I found that pgBufferUsage.blk_{read|write}_time are zero although there are pgBufferUsage.local_blks_{read|written}. For example, when you run (track_io_timing should be on):

CREATE EXTENSION pg_stat_statements;
CREATE TEMP TABLE example_table (id serial PRIMARY KEY, data text);
INSERT INTO example_table (data) SELECT 'Some data'
    FROM generate_series(1, 100000);
UPDATE example_table SET data = 'Updated data';
SELECT query, local_blks_read, local_blks_written,
    blk_read_time, blk_write_time FROM pg_stat_statements
    WHERE query like '%UPDATE%';


on master:

query              | UPDATE example_table SET data = $1
local_blks_read    | 467
local_blks_written | 2087
blk_read_time      | 0
blk_write_time     | 0


There are two reasons of that:

1- When local_blks_{read|written} are incremented, pgstat_count_io_op_time() is called with IOOBJECT_TEMP_RELATION. But in pgstat_count_io_op_time(), pgBufferUsage.blk_{read|write}_time increments are called only when io_object is IOOBJECT_RELATION. The first patch attached fixes that.
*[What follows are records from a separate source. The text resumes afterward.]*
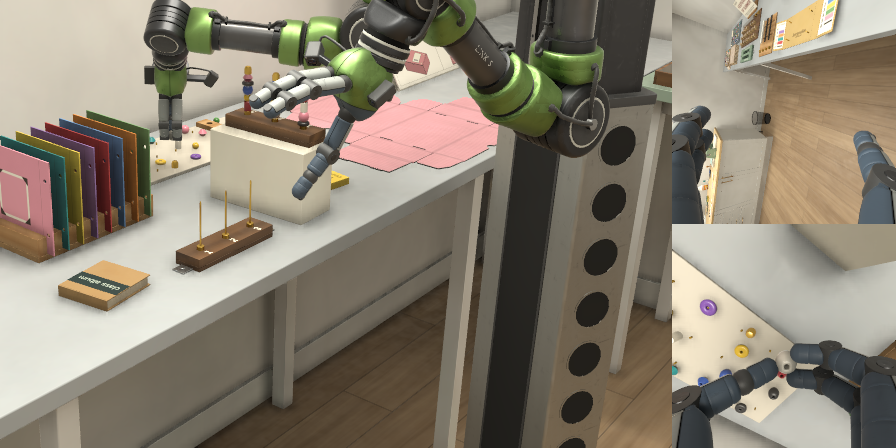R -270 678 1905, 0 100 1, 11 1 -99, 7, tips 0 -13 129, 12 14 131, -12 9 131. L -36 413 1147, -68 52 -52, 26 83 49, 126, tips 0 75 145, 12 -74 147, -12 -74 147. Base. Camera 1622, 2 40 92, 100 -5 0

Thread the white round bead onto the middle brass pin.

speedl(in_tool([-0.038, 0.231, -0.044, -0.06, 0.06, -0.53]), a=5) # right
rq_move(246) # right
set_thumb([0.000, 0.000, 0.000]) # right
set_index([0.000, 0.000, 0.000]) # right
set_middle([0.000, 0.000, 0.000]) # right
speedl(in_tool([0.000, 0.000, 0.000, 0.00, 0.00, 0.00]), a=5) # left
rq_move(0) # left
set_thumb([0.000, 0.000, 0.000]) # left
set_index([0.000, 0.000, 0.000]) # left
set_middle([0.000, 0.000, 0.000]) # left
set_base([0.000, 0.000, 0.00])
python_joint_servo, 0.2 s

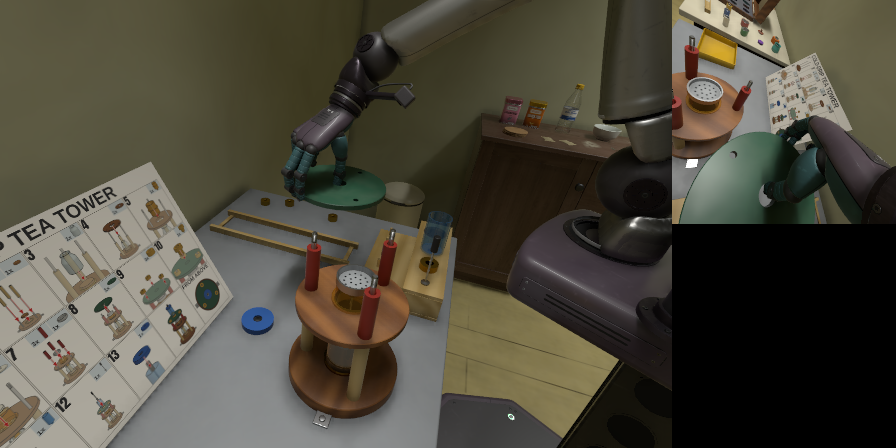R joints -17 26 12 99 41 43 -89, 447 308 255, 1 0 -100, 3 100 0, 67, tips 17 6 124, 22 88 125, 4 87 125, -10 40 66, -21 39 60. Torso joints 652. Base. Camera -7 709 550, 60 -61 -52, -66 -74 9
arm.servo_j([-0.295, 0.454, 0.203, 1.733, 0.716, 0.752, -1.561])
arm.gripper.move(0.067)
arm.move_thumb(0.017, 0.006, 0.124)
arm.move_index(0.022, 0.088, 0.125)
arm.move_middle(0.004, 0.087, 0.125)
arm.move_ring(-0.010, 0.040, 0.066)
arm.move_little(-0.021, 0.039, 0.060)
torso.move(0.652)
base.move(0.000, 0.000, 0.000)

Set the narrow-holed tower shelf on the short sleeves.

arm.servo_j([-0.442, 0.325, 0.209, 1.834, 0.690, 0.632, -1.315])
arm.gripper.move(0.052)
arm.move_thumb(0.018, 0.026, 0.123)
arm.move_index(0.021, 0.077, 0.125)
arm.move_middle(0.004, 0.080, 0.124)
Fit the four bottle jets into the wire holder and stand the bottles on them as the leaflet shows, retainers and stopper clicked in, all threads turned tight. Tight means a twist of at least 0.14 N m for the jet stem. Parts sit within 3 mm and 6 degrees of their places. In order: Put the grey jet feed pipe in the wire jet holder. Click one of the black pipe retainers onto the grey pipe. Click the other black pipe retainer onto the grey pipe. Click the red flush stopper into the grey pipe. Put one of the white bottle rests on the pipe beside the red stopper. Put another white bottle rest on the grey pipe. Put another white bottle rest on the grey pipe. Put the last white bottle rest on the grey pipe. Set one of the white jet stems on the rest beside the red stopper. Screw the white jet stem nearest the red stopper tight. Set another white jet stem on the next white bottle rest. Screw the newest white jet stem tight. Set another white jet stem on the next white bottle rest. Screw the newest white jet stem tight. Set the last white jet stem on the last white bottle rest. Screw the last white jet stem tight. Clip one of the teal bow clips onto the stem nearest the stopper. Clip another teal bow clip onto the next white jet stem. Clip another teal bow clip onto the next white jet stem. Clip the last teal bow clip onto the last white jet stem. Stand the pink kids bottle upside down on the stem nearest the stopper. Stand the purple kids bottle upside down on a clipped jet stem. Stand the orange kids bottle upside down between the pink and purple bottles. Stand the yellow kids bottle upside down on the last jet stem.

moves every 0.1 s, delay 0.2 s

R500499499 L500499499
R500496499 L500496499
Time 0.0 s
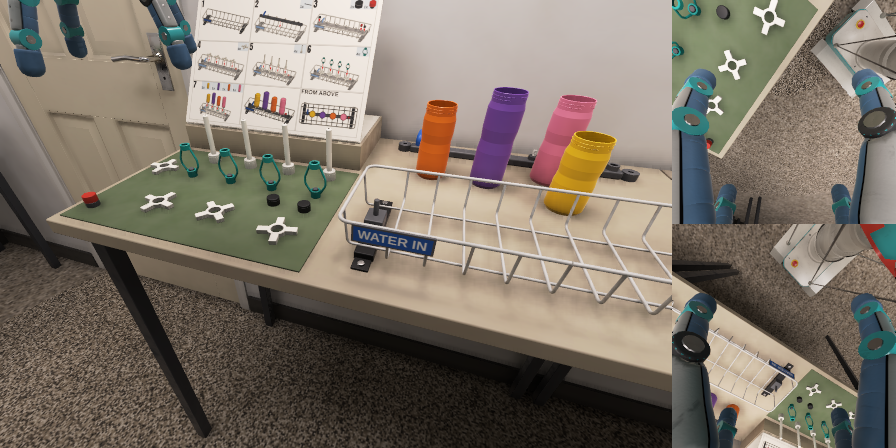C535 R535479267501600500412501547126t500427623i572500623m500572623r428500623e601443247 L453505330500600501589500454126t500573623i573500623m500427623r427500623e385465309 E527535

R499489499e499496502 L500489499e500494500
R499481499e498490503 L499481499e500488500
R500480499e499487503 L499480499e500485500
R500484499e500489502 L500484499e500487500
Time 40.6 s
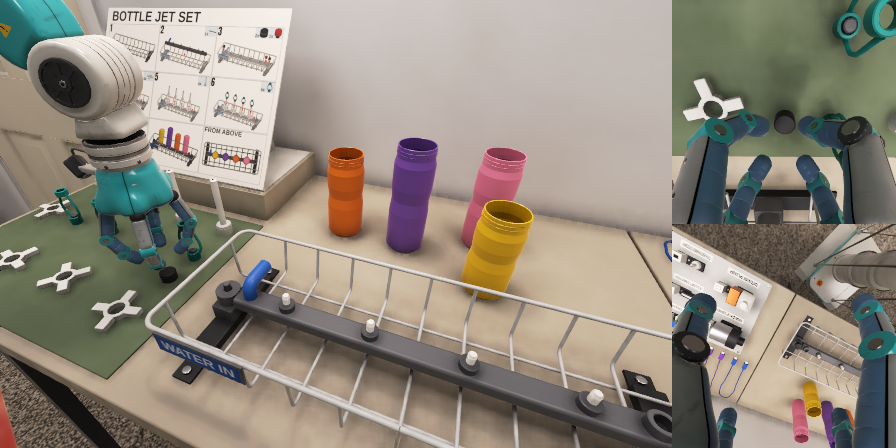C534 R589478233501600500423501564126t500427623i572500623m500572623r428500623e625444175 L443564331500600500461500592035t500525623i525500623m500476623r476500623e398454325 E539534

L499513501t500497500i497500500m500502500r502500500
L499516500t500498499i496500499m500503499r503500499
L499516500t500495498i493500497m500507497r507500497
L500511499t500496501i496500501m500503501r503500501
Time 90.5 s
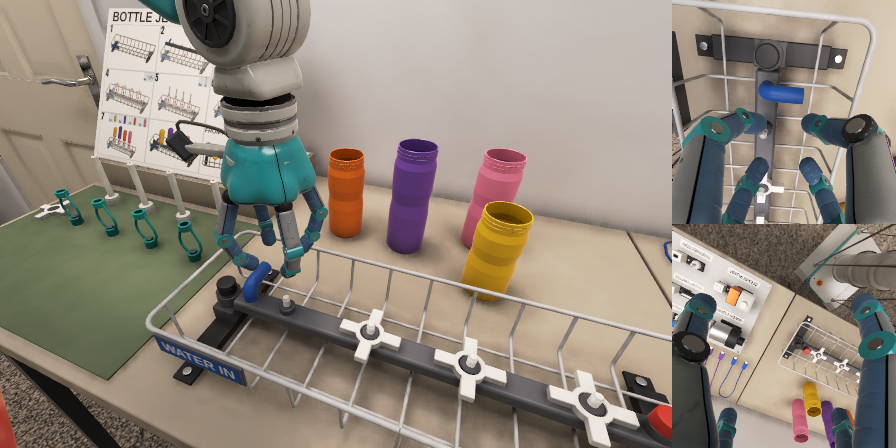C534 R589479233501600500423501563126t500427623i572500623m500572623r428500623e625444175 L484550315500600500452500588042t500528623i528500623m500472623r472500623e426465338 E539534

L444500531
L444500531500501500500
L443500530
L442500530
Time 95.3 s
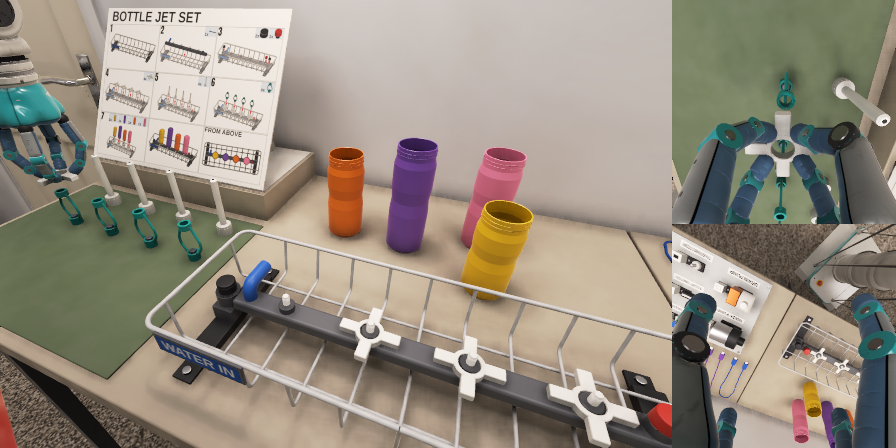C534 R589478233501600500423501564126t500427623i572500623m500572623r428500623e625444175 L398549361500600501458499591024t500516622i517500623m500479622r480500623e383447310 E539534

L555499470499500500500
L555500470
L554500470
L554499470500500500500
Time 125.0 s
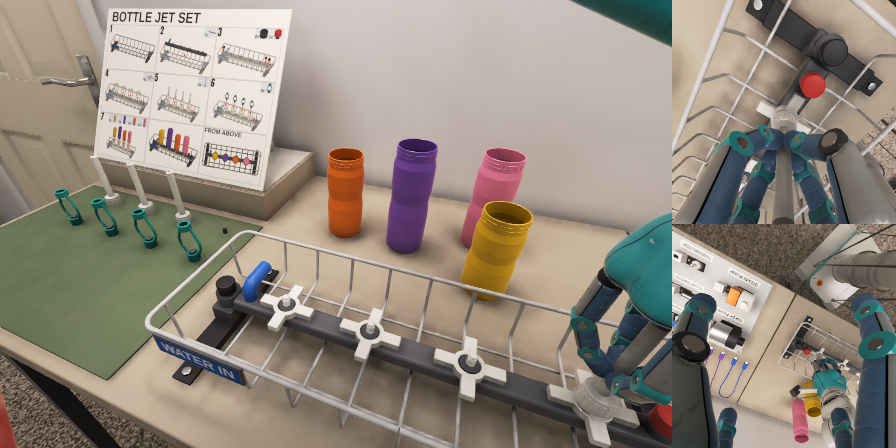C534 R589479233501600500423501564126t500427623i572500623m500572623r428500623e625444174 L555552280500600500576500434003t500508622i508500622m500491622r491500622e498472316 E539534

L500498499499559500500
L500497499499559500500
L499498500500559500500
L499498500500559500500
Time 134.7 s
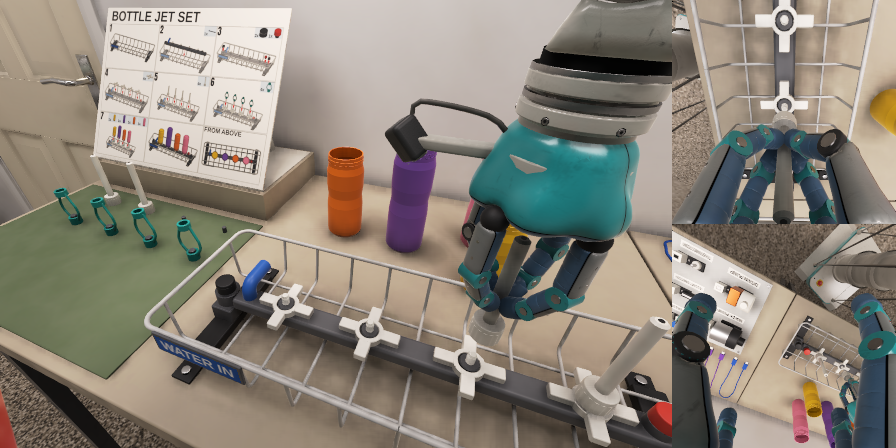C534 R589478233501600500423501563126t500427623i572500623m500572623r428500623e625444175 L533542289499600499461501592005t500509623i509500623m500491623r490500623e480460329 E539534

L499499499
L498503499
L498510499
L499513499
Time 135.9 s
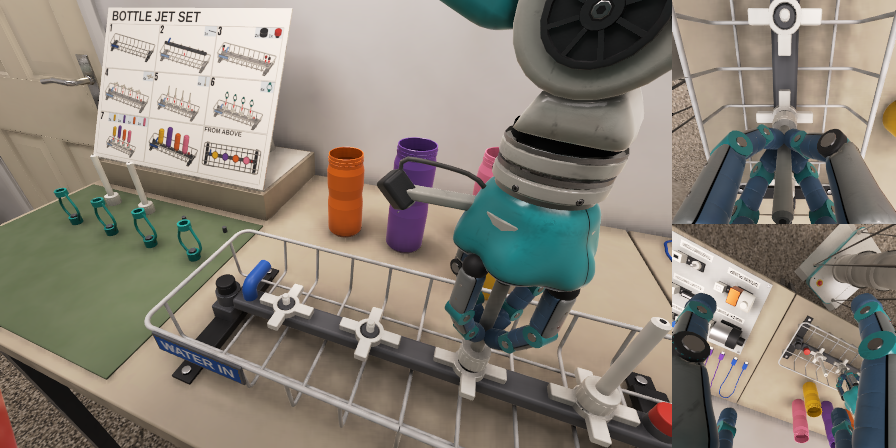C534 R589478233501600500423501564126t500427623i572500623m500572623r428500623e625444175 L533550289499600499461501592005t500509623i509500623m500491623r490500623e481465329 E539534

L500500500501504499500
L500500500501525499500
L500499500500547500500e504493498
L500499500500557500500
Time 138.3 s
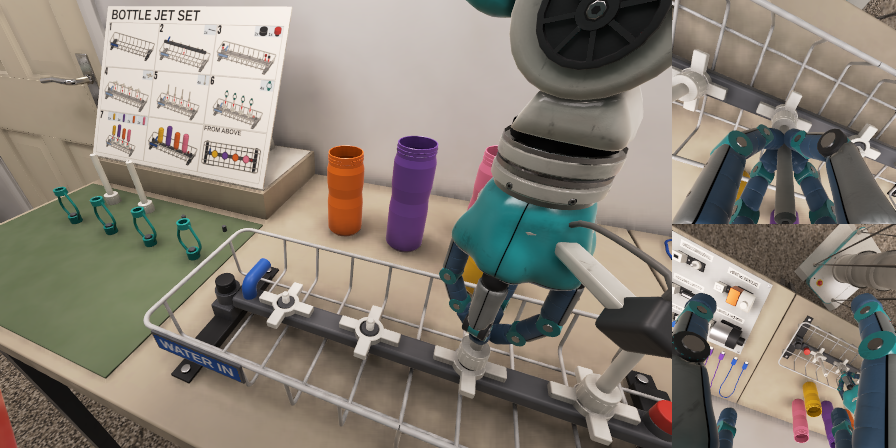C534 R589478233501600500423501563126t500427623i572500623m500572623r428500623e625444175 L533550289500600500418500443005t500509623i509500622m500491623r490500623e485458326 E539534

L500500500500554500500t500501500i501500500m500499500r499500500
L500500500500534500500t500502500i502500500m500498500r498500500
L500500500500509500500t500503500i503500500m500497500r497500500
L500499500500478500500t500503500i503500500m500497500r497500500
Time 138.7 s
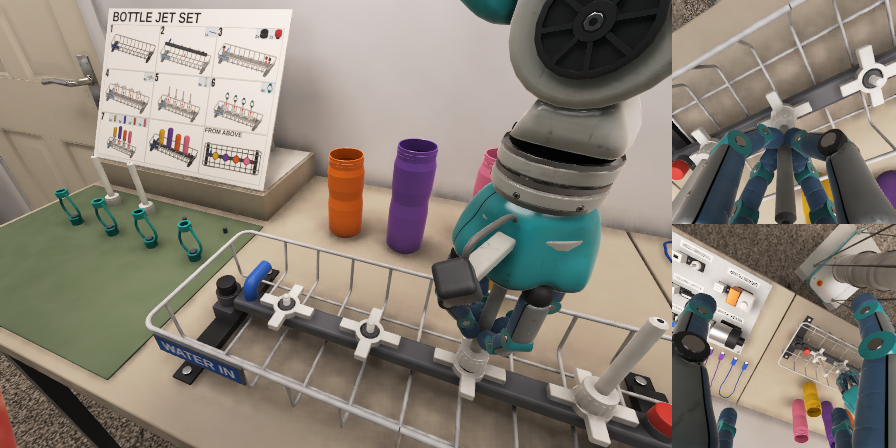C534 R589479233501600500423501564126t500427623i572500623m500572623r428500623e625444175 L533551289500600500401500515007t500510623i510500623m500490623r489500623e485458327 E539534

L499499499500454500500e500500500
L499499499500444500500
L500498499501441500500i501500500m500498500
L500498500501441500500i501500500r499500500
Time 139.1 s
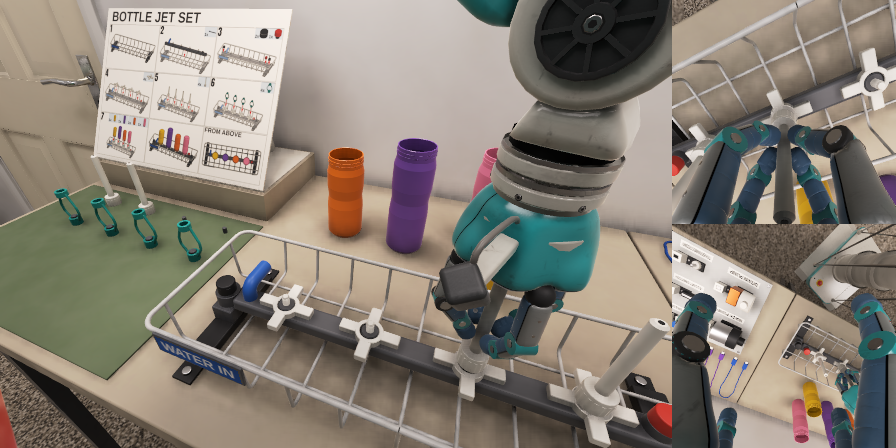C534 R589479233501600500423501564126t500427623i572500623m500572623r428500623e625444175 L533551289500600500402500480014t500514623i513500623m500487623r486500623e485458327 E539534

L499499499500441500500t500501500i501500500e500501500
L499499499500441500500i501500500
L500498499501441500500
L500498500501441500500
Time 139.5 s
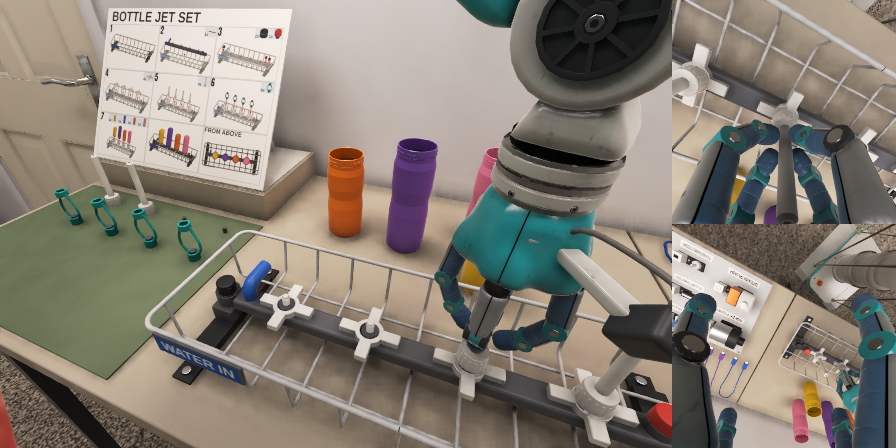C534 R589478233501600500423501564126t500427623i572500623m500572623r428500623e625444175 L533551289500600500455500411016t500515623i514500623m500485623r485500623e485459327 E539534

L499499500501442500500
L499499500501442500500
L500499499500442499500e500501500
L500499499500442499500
2- in ExtendBufferedRelLocal() and in ExtendBufferedRelShared(), extend calls increment local_blks_written and shared_blks_written respectively. But these extends are not counted while calculating the blk_write_time. If there is no specific reason to not do that, I think these extends needs to be counted in blk_write_time. The second patch attached does that.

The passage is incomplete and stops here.